The coincidence of slaves arriving in Jamestown, Virginia in 1619 has been seized on by liberals as an excuse to talk more about slavery–a subject that an objective observer might think had already been talked to death. The “400th anniversary” was to be celebrated by the City of Minneapolis in bizarrely racist fashion, with “white bodied” and “black bodied” city employees attending different consciousness-raising sessions. Those events were canceled after we brought them to light.

The basic thrust of The 1619 project is that everything in American history is explained by slavery and race. The message is woven throughout the first publication of the project, an entire edition of the Times magazine. It begins with an overview of race in America — “Our democracy’s founding ideals were false when they were written. Black Americans have fought to make the true.” — written by Times writer Nikole Hannah-Jones….

The idea that “everything in American history is explained by slavery and race” has become conventional wisdom on the Left. Basically, nothing good has ever happened here, at least not until recently. The Left now includes the public schools, so that one of my kids came home from second grade with the understanding that Martin Luther King had freed the slaves.

The essays go on to cover the economy (“If you want to understand the brutality of American capitalism, you have to start on the plantation.”)…

This is profoundly stupid. The South had a relatively primitive economy; the North was the home of capitalism, which is why the North had the economic strength to win the Civil War. There was a time when everyone understood this, but the Times has regressed.

…the food we eat (“The sugar that saturates the American diet has a barbaric history as the ‘white gold’ that fueled slavery.”); the nation’s physical health (Why doesn’t the United States have universal health care? The answer begins with policies enacted after the Civil War.”); politics (“America holds onto an undemocratic assumption from its founding: that some people deserve more power than others.”); daily life (“What does a traffic jam in Atlanta have to do with segregation? Quite a lot.”) and much more.

That this is childish doesn’t mean it is harmless.

[A] project with the aim of reframing U.S. history has to be more than a bunch of articles and podcasts. A major goal of The 1619 Project is to take the reframing message to schools. The Times has joined an organization called The Pulitzer Center — which, it should be noted, is not the organization that hands out the Pulitzer Prize — to create a 1619 Project curriculum. “Here you will find reading guides, activities, and other resources to bring The 1619 Project into your classroom,” the Center says in a message to teachers.

As noted above, the Times might be surprised to learn how far gone in leftist idiocy our public schools already are.

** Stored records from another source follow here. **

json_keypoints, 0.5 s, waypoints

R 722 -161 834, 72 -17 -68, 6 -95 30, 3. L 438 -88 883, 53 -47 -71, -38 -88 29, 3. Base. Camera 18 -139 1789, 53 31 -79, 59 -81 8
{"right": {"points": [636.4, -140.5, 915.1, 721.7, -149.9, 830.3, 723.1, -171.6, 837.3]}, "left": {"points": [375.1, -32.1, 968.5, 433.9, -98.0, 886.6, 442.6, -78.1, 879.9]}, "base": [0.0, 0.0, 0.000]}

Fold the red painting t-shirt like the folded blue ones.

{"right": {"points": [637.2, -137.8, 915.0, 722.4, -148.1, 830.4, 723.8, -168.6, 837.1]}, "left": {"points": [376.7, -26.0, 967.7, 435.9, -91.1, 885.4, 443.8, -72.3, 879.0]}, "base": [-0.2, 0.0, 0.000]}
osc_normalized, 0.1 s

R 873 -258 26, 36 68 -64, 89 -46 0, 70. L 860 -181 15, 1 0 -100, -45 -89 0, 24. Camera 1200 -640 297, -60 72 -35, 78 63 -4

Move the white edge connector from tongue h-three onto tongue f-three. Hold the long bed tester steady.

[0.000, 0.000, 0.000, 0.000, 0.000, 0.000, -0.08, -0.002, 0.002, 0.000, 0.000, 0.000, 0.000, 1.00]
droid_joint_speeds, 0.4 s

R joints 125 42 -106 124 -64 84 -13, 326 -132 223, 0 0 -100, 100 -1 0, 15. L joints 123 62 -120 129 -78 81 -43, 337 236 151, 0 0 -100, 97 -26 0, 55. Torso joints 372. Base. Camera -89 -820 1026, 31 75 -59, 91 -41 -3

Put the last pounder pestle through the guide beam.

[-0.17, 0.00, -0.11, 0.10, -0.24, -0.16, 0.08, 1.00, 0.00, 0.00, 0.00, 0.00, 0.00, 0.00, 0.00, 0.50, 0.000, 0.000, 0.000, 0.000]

The Times’s anti-American message will be welcomed by the far-left National Education Association and the other teachers’ unions, which control public education.

A normal person might wonder why the Democratic Party, in the person of the New York Times, is so obsessed with slavery, which was abolished 154 years ago. Isn’t it time to move on? Forty or fifty years ago, that is what just about everyone thought. But the Times, on behalf of the Democratic Party, is trying to stir up race hatred. Democrats think racial hostility is essential to defeating President Trump in 2020–their paramount goal, next to which everything else is an afterthought. They face a problem, in that Trump has been the best president for blacks, certainly since Reagan, maybe forever. So, they say, let’s focus on 1619. And then go out and vote for Democrats, the party of slavery and Jim Crow.

Can a country that is despised by its own establishment, which seeks to undermine it at every turn, survive? I don’t know. We will find out.